Виски ныли. Подкрадывался очередной приступ головной боли от перенапряжения. Надо напоминать себе не сжимать челюсти так сильно, а то зубы треснут. «Успокойся», — велел себе Райан, однако стресс всегда поддавался контролю с трудом.
Как бы он ни старался, учебник по матанализу и практические упражнения в плане понимания могли бы с таким же успехом быть написанными иероглифами. Райан всегда получал хорошие оценки по математике — геометрии, алгебре, тригонометрии — а кое–где в семестре проскальзывали и отличные. А теперь он отчаянно пытался понять хоть что–то.
Райан читал, что у мозга существует предел обучения. В один прекрасный момент он просто отказывается усваивать информацию, чтобы ты ни делал. От матанализа у Райана болела голова. И чем больше он старался разобраться в предмете, тем сильнее становились боли. Может, у него аллергия на матанализ? Или он просто оправдывает потерю интереса к математике? Он не хочет ее учить, поэтому она сделалась такой тяжелой. Можно переключиться на что–нибудь поинтереснее. У людей бывают психосоматические болезни, воображаемые болезни, которые кажутся им настоящими. Возможно, он сам себе вредит?
Отца вечно не было дома, а мать Райан не знал. Сумико, наверное, поступит в колледж и уедет. Он останется один. Один и с пустой головой. Ничтожество. Ничто больше не имело значения. Может быть, жизнь на самом деле ничего не значит. Все, кто думают иначе, обманывают себя.
Райан вздрогнул, когда в кармане завибрировал телефон. Обычно он включал звук, как только выходил из школы, но сегодня за всеми волнениями забыл. Один взгляд на имя и лицо на дисплее заставил его улыбнуться:
— Привет, Сумико. Что такое?
— Хочешь заскочить?
— Домашки нет?
— Я ее доделала в читальном зале.
— Везунчик, — Райан свирепо посмотрел на стопку собственного домашнего задания.
Он попытался вспомнить, где отец держит спички. Он бы сжег всю эту груду. А почему бы не спустить пар? Можно подумать, отцу есть до этого дело. Если он вообще заметит.
— Много дел?
— Ничего, что не могло бы подождать. Я зайду в десять.

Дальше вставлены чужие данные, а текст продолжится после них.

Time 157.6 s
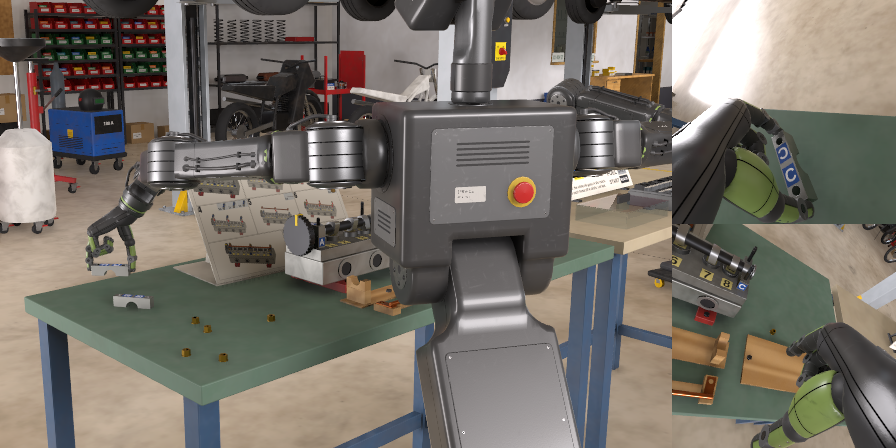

— Отлично. Увидимся, здоровяк.
— Не буду называть тебя «маленькая леди».
Сумико хотела, чтобы это было только между ними.
— А то звучит, как плохая пародия на Джона Уэйна[16].
— Джона как–как?
— Ты безнадежна, — рассмеялся Райан.
Когда Бобби объяснил, что он из ФБР, Барбара Найс — Миллер усадила его в гостиной. Она даже предложила чашку чаю, которую Бобби отверг как знак невысказанного интереса к разговору. Барбара села напротив, усадив на колени своего йоркширского терьера «Малютку» Себастьяна, будто Бобби могло понадобиться опросить и собаку. Крохотный пес облаивал Бобби с момента его появления и до сих пор, пока хозяйка не подняла его на руки. Тогда собачка успокоилась и только смотрела настороженно.
«Наверное, собака знает, что мое удостоверение фальшивое».
— Так что вы хотите знать о том ужасном дне, агент Уиллис?
— Вы не заметили ничего необычного?
— Я беседовала с малюткой Себастьяном во время нашей утренней прогулки, — Барбара с любовью посмотрела на собачку и почесала ее за ушами. — Поначалу я подумала, что что–то взорвалось. А потом увидела, как все эти машины выходят из–под контроля и врезаются одна в другую. Я подхватила малютку Себастьяна и спряталась за банковским щитом, ну, который время и температуру показывает. Себастьян трясся, как осиновый лист. Пока всё взрывалось, я зажмурилась и хотела закричать. Наверное, я и кричала. Правда, сама себя не слышала.